📝 この記事のポイント
- 9月10日にストップ安、前日比-13.41%の239円で引ける
- 現値は52週安値239円と一致し安値更新の状態
- 5日線306円・25日線333円を大きく下回る下降トレンド配列

239
52週高
368
なぜ今注目されるのか
ステムリム(4599・東証)が9月10日の取引で急落し、市況ニュースでも「新興市場銘柄ダイジェスト:エイチエムコムが急騰、ステムリムがストップ安」として取り上げられた。同日の値下がり率ランキングでも上位に顔を出しており、新興市場のなかでとりわけ売り圧力の強い銘柄となった格好だ。
同日の日本市場全体は、原油急伸を受けて株式・債券が下落する場面がありつつも日経平均は反発するなど方向感が定まらず、物色は個別材料株に集中した。アトラエやエアトリ、アピリッツなど業績・還元材料のある銘柄が買われる一方で、材料難・需給悪化の銘柄が売られる二極化の一日であり、ステムリムの下落もそうした地合いのなかで起きている。なお、本稿執筆時点の参考ニュースには同社に関するアナリストの目標株価やレーティングの記載はないため、ここでは触れない。
株価の動き・テクニカル
提供データによると、現値は239円、前日比-37円(-13.41%)。52週高値は368円、52週安値は239円で、現値はちょうど52週安値と一致している。つまり直近1年で最も安い水準まで売り込まれ、安値更新の状態にあるということだ。
- 5日移動平均:306円 → 現値は約22%下方に乖離
- 25日移動平均:333円 → 現値は約28%下方に乖離
- 52週レンジ内の位置:レンジ下限(0%近辺)
短期・中期の移動平均がいずれも上に位置し、5日線が25日線を下回る配列である点は典型的な下降トレンドの形。加えて移動平均からの下方乖離が大きく、短期的な売られ過ぎを示唆する一方、乖離の大きさ自体はトレンド転換の根拠にはならない。ストップ安で引けた場合は買い注文が未消化のまま翌日に持ち越されやすく、寄り付きの需給が翌営業日の焦点となる。
業績・事業の概況
ステムリムは大阪大学発の創薬ベンチャーで、体内の間葉系幹細胞を患部に動員して組織再生を促す「再生誘導医薬」を掲げる。HMGB1由来ペプチドを基盤に、表皮水疱症や脳梗塞などを対象とした開発を進めてきた経緯があり、国内製薬企業との導出・提携契約による収益が事業モデルの中心にある。開発段階企業であるため、業績は臨床試験の進捗やマイルストン収入のタイミングに左右されやすい構造だ。具体的な業績数値や指標は公開情報の範囲で各自確認されたい。
強気シナリオと弱気シナリオ
強気シナリオ:移動平均からの下方乖離が20%超に達しており、短期の突っ込み警戒感からリバウンドが入りやすい水準。創薬ベンチャーは臨床データや提携の進展といった一報で需給が一変しやすく、需給整理が進めば5日線(306円)方向への戻りを試す展開も想定される。

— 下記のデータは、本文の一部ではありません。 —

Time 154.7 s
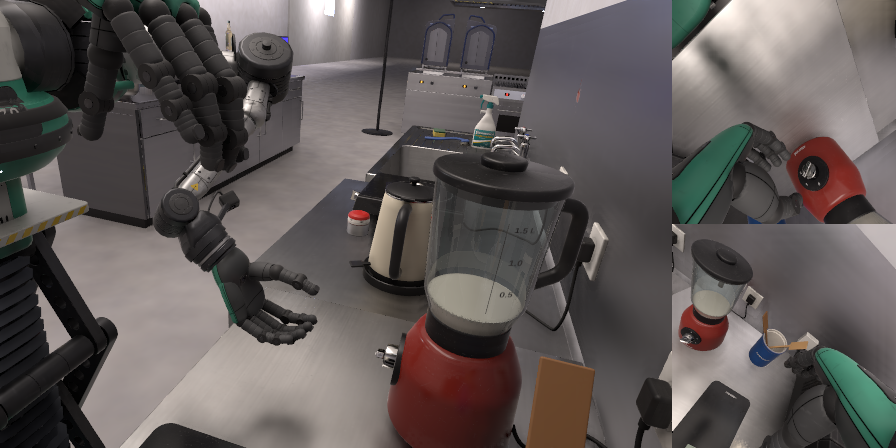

弱気シナリオ:52週安値を更新した状態で、下値の目安となるチャート上のフシが乏しい。ストップ安が示すのは投げ売りの継続であり、信用買いの整理が終わっていなければ戻り売りに押される。上値には5日線・25日線という重い抵抗が控え、戻っても売り直される展開が続きやすい。
翌営業日の注目ポイント
- 寄り付きの気配値と出来高。売り物を吸収して寄れるかが最初の関門
- 239円(52週安値)を維持できるか、割り込んで下値模索に移るか
- 戻り局面では5日移動平均の306円が上値の目安
- 会社側からの適時開示(開発進捗・提携・資本政策など)の有無
本記事は情報提供を目的としたもので、投資助言ではありません。売買の判断はご自身の責任でお願いします。
📊 AI答え合わせ ― 予想は当たった?
当時のAI短期予想:弱気(根拠:52週安値を更新しストップ安、5日線・25日線とも大きく下回り下降トレンドが続く。)
| 経過 | 株価 | 紹介時比 | 判定 |
|---|---|---|---|
| 翌営業日 2026-09-14 | 182円 | -23.85% | 的中 |
| ステムリムの株価は、AIの弱気予想通り翌営業日に大きく下落しました。紹介時より23.85%安の182円で推移しています。 | |||
| 1週間後 2026-09-18 | 177円 | -25.94% | 的中 |
| AIの弱気予想に対し、実際の株価は紹介時より大幅に下落しました。下降トレンドが継続したとみられます。 | |||
※株価は Yahoo Finance 由来(遅延・誤差を含む場合あり)。検証はAIによるもので将来の成果を保証しません。